1. A method for assisting a user in the dialing of a telephone call using voice nametags and audio feedback, the method comprising the steps of:
inputting at least one telephone number with associated text into a communication device;
automatically creating a representation of a voice nametag from the text associated with each telephone number; and
initiating a dialing sequence including the substeps of:
entering data representing a spoken phrase into the communication device,
comparing the spoken phrase data to the representations of the stored voice nametags,
determining a confidence level score of a match between the spoken phrase data and the representations of the stored voice nametags,
selecting the representation of the stored voice nametag with the best score to the spoken phrase data and comparing the confidence level score of the best match against at least one predetermined threshold, and
providing audio feedback to the user dependent upon the confidence level of the above selected representation of the voice nametag and the at least one predetermined threshold.
2. The method of claim 1, further comprising the step of using the spoken phrase to automatically generate an audio feedback tag.
3. The method of claim 2, wherein the audio feedback tag is associated with a phonebook entry.
4. The method of claim 3, wherein the spoken phrase replaces an existing audio feedback tag if the signal-to-noise ratio of the spoken phrase is greater than a signal-to-noise ratio of the existing audio feedback tag.
5. The method of claim 1, further comprising the substep of storing a representation of the spoken phrase with the representation of the voice nametag depending upon the confidence level of the determining step.
6. The method of claim 1, wherein the determining substep includes an upper and a lower threshold level, and wherein providing feedback substep includes the substeps of:
if the confidence level is above the upper threshold, placing the call by dialing the telephone number associated with the best matched representation of voice nametag,
if the confidence level is between the lower and upper threshold, presenting the user with the representation of the voice nametag having the best match to the spoken phrase data and querying the user as to whether this is the nametag to dial, and
if the confidence level is below the lower threshold, repeating the initiating step.

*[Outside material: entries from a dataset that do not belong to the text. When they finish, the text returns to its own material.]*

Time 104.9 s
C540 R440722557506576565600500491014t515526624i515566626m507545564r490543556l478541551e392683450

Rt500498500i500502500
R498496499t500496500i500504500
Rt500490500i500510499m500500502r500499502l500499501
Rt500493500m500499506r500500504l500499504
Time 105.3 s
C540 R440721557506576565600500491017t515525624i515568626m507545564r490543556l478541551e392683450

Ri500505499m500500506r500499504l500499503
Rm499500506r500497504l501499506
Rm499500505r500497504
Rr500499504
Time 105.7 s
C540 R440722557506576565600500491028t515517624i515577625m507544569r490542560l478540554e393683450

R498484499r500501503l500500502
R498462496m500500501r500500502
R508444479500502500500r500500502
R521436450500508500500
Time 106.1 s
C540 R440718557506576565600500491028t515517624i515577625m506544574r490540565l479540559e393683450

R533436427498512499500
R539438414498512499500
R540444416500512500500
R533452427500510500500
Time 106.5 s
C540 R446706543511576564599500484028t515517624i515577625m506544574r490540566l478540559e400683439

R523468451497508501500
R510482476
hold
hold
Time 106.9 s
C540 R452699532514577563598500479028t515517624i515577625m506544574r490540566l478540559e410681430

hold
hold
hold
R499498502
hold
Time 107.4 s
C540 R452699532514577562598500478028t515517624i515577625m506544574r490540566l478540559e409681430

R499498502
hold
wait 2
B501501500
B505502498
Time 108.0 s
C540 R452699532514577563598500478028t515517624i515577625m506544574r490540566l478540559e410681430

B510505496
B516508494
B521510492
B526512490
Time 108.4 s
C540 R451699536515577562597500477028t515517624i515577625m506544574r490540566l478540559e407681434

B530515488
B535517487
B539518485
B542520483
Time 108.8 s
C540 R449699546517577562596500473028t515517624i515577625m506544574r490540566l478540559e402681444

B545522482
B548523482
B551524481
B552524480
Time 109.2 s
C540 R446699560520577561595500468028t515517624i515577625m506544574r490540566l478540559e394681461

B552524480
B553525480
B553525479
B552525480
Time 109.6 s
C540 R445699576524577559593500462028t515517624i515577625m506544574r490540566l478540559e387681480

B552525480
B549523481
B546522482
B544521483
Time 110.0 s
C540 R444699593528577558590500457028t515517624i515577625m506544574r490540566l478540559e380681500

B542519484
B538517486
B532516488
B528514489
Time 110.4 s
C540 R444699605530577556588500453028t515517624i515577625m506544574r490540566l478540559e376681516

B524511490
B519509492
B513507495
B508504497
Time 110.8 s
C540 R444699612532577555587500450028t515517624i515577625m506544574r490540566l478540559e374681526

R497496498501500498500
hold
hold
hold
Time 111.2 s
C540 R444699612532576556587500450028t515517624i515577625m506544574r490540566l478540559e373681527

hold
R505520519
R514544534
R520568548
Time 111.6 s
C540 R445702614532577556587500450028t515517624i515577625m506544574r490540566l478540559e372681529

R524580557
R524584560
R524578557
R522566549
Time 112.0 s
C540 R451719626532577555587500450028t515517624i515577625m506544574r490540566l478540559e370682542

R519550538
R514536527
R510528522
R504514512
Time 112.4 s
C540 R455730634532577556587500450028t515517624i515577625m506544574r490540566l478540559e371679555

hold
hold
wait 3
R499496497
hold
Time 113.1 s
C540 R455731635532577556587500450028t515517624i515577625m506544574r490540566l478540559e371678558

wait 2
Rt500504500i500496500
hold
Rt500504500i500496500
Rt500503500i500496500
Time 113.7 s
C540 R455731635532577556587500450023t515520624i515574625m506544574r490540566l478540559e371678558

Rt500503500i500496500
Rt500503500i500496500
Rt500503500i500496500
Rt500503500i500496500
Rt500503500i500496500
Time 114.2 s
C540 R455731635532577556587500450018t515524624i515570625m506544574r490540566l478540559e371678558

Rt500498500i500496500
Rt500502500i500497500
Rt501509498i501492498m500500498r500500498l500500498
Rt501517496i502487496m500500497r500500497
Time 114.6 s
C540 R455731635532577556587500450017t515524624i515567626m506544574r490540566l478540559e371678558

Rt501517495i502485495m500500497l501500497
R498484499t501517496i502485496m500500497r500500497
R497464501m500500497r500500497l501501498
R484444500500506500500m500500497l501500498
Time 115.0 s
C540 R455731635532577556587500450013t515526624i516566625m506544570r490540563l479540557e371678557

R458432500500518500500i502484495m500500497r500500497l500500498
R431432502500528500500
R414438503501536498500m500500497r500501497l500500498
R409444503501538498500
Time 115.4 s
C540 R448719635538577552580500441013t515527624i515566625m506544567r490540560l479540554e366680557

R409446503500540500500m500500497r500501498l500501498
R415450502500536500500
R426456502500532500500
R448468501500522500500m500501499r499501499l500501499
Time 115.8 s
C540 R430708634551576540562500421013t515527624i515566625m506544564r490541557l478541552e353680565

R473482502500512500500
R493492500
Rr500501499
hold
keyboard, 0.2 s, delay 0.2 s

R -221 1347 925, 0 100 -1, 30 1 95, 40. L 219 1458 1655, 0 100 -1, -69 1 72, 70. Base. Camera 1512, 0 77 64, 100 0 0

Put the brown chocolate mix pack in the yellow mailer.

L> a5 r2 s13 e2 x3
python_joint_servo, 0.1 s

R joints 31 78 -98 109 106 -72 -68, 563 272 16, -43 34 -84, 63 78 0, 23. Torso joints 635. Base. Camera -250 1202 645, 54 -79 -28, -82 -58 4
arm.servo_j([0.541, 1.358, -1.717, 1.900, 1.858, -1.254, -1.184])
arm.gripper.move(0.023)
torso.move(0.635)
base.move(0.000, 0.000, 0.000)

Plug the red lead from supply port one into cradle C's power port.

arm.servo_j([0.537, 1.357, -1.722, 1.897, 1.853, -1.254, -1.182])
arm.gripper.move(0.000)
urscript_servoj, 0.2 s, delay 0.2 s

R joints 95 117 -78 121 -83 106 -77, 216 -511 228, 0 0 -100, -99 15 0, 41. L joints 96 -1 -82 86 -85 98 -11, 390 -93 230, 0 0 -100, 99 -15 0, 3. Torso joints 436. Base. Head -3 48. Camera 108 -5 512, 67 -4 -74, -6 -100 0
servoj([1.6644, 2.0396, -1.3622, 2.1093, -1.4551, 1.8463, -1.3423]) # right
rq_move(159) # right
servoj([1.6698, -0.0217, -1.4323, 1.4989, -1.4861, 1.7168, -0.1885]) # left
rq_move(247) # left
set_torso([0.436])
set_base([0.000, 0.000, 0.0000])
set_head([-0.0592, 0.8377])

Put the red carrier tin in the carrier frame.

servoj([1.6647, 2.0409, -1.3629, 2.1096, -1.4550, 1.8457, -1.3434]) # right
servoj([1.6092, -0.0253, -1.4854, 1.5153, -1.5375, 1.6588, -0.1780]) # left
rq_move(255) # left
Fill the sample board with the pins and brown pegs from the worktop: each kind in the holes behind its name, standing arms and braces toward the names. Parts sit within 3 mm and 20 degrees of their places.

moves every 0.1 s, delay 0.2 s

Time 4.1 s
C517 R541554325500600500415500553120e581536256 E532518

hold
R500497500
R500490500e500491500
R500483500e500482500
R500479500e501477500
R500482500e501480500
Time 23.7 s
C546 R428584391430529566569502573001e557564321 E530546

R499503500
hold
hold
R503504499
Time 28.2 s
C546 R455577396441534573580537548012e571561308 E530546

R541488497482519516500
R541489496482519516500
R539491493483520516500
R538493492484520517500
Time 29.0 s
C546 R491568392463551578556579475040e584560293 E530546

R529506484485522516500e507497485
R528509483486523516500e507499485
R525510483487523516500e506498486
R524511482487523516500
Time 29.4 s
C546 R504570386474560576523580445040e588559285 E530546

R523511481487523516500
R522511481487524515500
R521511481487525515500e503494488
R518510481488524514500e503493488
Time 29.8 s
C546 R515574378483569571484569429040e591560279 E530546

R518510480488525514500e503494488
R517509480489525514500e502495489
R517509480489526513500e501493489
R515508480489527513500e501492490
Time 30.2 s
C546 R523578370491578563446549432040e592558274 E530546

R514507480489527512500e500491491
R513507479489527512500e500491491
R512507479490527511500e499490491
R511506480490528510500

7. The method of claim 1, wherein the determining substep includes an upper and a lower threshold level, and wherein providing feedback substep includes the substeps of:
if the confidence level is above the upper threshold, placing the call by dialing the telephone number associated with the best matched representation of voice nametag,
if the confidence level is between the lower and upper threshold, presenting the user with the telephone number associated with the voice nametag having the best match to the spoken phrase data and querying the user as to whether this is the proper telephone number to dial, and
if the confidence level is below the lower threshold, repeating the initiating step.
8. The method of claim 7, wherein if the repeating substep repeats a predetermined number of time, asking the user to add a telephone number to associate and store with the representation of the spoken phrase.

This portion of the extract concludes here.